Data Structure and Algorithm
Data Structure
Hashing
Double Hashing

Double Hashing

Double hashing is a collision resolution technique used in open-addressed hash tables. It works by using two hash functions to compute two different hash values for a given key. The first hash function is used to compute the initial hash value, and the second hash function is used to compute the step size for the probing sequence.

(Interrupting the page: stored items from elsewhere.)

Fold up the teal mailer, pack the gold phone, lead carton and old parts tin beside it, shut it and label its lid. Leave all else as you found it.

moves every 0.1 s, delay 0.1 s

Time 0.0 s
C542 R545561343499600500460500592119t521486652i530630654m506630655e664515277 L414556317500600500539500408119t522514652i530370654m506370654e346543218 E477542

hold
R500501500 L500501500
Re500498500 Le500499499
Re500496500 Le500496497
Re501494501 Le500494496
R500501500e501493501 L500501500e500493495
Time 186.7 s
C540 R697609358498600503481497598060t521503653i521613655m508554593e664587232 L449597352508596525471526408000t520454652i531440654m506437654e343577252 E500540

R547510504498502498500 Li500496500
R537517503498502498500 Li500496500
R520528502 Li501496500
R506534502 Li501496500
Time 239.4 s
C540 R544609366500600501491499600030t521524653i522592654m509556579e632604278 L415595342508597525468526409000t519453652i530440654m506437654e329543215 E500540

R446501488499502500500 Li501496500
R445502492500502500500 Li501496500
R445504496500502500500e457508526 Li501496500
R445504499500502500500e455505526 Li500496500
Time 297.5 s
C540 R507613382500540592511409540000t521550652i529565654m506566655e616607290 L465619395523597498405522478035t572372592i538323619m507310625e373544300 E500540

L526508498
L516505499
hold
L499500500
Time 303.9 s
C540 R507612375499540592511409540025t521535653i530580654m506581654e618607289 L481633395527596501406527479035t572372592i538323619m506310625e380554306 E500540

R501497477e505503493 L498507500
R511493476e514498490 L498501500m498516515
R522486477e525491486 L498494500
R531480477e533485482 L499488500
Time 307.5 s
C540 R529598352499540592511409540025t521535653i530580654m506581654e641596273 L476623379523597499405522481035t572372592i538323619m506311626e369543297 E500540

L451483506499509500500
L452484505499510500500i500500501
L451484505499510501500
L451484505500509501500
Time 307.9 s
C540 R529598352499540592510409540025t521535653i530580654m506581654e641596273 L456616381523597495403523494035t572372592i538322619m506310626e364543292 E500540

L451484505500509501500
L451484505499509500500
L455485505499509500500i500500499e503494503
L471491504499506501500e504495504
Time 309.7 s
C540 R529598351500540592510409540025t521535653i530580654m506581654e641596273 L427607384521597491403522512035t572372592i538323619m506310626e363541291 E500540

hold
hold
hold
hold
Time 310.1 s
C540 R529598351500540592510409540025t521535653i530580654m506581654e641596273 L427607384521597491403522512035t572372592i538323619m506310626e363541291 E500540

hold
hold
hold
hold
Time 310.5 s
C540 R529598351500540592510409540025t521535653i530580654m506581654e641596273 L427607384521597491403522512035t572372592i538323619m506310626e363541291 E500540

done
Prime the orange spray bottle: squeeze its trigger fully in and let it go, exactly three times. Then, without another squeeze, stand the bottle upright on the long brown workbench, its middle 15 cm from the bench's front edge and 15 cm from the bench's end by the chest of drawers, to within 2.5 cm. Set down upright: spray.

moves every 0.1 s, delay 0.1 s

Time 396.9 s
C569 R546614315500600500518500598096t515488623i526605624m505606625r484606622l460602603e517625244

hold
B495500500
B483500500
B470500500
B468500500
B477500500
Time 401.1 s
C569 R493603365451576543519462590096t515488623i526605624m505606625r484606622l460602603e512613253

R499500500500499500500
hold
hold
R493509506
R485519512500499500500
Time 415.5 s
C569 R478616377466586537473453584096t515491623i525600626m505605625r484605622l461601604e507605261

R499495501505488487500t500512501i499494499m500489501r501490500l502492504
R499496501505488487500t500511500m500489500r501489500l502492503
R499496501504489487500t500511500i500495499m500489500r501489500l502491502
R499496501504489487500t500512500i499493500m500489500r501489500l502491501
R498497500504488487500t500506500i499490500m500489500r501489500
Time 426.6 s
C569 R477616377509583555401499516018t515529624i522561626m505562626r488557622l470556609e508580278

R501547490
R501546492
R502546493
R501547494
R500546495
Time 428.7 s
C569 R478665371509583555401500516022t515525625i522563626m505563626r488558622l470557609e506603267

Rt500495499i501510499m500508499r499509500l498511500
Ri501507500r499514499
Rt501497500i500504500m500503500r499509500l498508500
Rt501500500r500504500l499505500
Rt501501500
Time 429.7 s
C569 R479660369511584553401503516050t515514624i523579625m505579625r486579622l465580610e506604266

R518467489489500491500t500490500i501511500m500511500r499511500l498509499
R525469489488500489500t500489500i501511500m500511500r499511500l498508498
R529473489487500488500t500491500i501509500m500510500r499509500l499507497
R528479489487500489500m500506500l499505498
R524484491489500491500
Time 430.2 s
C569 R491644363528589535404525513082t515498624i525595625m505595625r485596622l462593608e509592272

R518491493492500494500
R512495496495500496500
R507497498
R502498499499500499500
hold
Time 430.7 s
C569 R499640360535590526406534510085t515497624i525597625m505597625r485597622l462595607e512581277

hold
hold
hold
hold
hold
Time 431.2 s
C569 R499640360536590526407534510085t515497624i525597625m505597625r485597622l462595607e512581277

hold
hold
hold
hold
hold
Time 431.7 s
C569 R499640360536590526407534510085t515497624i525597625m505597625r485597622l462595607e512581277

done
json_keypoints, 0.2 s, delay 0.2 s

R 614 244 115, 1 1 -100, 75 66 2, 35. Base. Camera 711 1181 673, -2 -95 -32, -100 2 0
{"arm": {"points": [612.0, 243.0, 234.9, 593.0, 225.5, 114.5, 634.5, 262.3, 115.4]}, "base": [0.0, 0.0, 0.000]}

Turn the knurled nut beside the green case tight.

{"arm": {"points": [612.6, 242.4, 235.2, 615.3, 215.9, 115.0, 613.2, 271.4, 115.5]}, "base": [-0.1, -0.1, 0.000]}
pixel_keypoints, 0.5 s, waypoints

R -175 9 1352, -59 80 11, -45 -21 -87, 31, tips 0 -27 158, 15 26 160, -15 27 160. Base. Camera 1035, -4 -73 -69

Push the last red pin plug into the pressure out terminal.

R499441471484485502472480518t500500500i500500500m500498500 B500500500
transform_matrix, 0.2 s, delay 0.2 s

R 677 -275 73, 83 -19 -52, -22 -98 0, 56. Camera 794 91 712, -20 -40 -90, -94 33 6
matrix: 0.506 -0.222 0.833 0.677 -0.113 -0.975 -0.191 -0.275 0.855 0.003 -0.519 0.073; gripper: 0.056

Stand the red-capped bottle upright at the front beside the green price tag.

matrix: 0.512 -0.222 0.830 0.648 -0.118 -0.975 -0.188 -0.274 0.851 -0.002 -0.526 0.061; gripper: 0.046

Double hashing has the ability to have a low collision rate, as it uses two hash functions to compute the hash value and the step size. This means that the probability of a collision occurring is lower than in other collision resolution techniques such as linear probing or quadratic probing.

However, double hashing has a few drawbacks. First, it requires the use of two hash functions, which can increase the computational complexity of the insertion and search operations. Second, it requires a good choice of hash functions to achieve good performance. If the hash functions are not well-designed, the collision rate may still be high.

Advantages of Double Hashing

  • The advantage of Double hashing is that it is one of the best forms of probing, producing a uniform distribution of records throughout a hash table.
  • This technique does not yield any clusters (unlike linear probing which suffers from primary clustering).
  • It is one of the effective methods for resolving collisions.

How Double Hashing Works

Double hashing can be done using the following formula:

hash(key, i) = (hash1(key) + i * hash2(key)) % TABLE_SIZE

Here hash1() and hash2() are hash functions and TABLE_SIZE is the size of the hash table. (We repeat by increasing i (0, 1, 2...) when a collision occurs)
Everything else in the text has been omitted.